A Usina Santo Amaro, ou Nuclemon, funcionou por mais de 50 anos na cidade de São Paulo. O local servia para o tratamento químico da chamada monazita, um tipo de areia usado na obtenção de terras raras. Purificadas, as terras raras são utilizadas na fabricação de materiais para ressonância magnética nuclear, sensores, certos tipos de imãs, entre outros.
A obtenção desse tipo de material precisa ser monitorada com muita atenção porque um de seus subprodutos é um composto com alta concentração de elementos radioativos como urânio e tório.
As condições de segurança da Nuclemon, no entanto, eram insuficientes. Em 1991, um ano antes de a Usina Santo Amaro ser fechada por problemas de viabilidade econômica, a Câmara Municipal de São Paulo instalou uma CPI para investigar as instalações da empresa. Os resultados da investigação foram obtidos pelo Grupo de Trabalho da Comissão de Meio Ambiente da Câmara dos Deputados criada, há dois anos, para analisar a segurança nuclear no Brasil. Segundo o grupo, o trabalho da CPI apontou que o armazenamento de rejeitos nucleares da Nuclemon oferecia risco aos trabalhadores da usina e à população vizinha às instalações. Também constatou que os funcionários da empresa haviam sido expostos a um nível de radiação desnecessário.
TRILHA MUSICAL
Durante décadas, os trabalhadores da Nuclemon sofreram contaminação crônica, por inalação continuada de poeira rica em urânio e tório. O material se alojou em seus pulmões e hoje eles correm risco de desenvolver doenças como câncer e silicose. O problema é que, desde o fechamento da Nuclemon em 1992, os funcionários da empresa não contam com qualquer assistência da Indústrias Nucleares do Brasil, INB, estatal responsável pela usina.
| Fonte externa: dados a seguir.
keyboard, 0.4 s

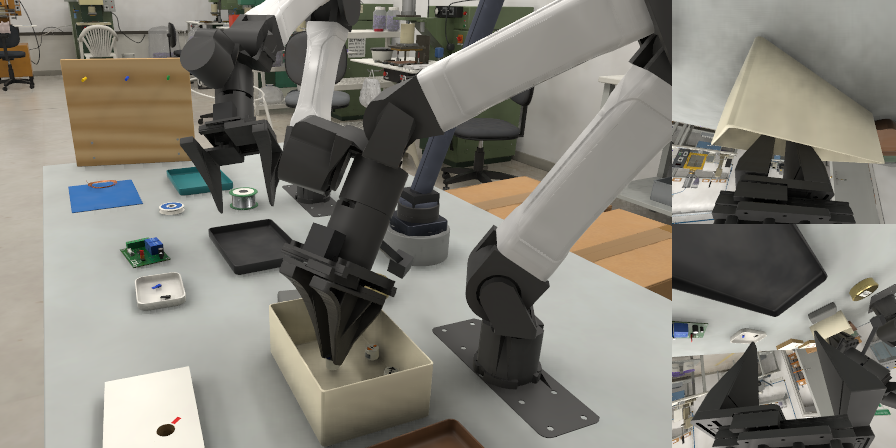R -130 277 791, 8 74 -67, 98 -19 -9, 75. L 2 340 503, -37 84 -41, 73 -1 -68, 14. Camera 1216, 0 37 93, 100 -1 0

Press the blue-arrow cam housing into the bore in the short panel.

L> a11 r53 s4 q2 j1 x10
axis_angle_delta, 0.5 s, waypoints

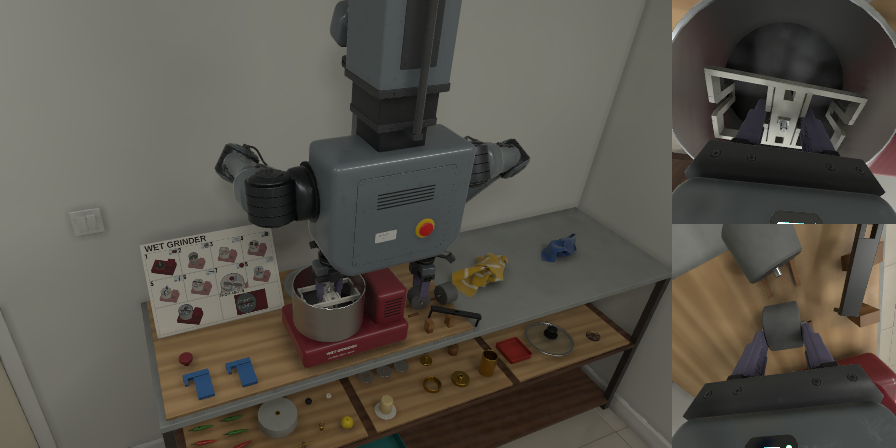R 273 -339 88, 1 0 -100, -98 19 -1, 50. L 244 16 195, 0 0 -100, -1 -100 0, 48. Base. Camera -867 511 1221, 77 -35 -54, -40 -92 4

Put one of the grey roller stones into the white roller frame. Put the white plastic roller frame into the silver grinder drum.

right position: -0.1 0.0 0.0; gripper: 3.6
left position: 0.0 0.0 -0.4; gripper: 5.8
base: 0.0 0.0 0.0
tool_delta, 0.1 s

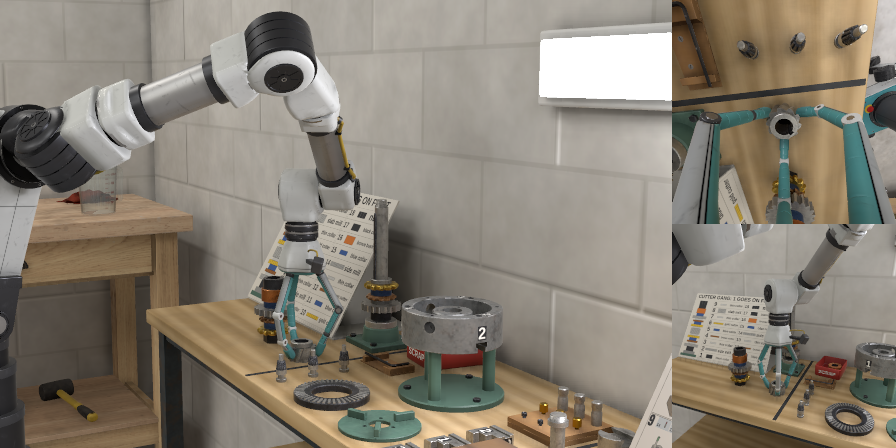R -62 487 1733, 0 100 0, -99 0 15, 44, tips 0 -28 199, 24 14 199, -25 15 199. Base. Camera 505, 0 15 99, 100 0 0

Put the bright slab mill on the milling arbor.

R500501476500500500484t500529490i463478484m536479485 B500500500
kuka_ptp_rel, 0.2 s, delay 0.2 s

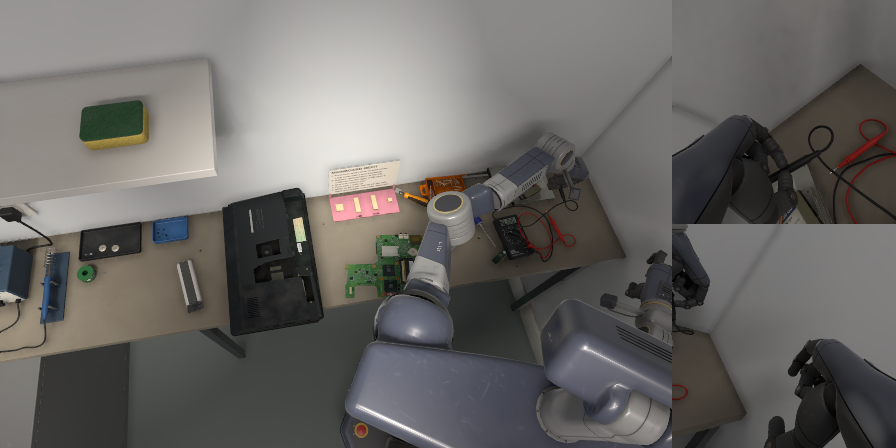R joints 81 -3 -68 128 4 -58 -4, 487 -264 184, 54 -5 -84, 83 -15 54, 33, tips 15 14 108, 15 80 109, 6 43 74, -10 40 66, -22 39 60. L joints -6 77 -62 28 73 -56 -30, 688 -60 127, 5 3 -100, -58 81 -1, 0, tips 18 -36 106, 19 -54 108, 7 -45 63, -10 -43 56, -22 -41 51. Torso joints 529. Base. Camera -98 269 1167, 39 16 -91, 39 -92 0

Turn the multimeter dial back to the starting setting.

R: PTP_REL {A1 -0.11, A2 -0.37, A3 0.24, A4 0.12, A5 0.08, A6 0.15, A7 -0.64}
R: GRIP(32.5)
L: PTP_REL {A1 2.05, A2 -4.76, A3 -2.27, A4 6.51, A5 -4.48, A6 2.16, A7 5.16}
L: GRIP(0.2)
O físico Robson Spinelli foi funcionário da INB até janeiro deste ano. Ele explica que, quando foram demitidos por conta do fechamento da usina, os trabalhadores da Nuclemon fizeram exames que os consideraram aptos a seguir outra atividade. Spinelli reconhece, contudo, que esses testes não levaram em conta os efeitos tardios da radiação.
"Em muitos casos, os sintomas vão aparecer depois que o trabalhador saiu da empresa. A nossa legislação não está dando cobertura a esse tipo de ação que pode ocorrer com os trabalhadores, em particular na área de radiação. Esses trabalhadores, uma vez desligados no processo demissional, considerados saudáveis entre aspas, foram desligados da empresa e foram para o mercado de trabalho em busca de novas opções."
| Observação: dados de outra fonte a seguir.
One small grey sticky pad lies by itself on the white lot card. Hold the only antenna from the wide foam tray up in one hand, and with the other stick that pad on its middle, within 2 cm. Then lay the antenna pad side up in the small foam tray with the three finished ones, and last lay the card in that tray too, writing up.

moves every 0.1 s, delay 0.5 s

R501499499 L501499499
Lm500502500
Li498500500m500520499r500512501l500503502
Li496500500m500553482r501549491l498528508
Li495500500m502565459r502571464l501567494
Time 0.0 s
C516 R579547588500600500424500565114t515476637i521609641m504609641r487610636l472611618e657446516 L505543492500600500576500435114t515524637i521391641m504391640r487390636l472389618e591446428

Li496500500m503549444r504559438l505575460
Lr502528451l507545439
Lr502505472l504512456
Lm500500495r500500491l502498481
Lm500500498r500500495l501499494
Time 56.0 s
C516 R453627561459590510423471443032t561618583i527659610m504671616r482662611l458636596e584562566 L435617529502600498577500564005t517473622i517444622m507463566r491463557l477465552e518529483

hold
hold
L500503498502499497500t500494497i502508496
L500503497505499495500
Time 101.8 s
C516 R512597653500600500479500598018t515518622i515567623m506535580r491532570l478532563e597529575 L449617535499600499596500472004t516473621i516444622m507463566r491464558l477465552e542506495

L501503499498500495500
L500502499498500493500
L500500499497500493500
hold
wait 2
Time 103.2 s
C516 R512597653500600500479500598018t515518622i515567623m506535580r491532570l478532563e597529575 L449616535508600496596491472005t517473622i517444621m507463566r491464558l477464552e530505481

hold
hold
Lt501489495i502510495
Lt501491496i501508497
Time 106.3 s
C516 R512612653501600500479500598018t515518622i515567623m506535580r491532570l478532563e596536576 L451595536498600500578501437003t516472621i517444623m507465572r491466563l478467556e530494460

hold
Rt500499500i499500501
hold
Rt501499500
Mas a legislação brasileira deveria, sim, abranger esses casos. Desde a década de 60, o Brasil é signatário da Convenção 115 da Organização Internacional do Trabalho, que estabelece que os trabalhadores em instalações nucleares expostos a radiações têm de passar por exames periódicos, mesmo após a demissão. Porém, como a regulamentação da convenção até hoje não saiu do papel, a Indústrias Nucleares do Brasil não se sente na obrigação de cumpri-la.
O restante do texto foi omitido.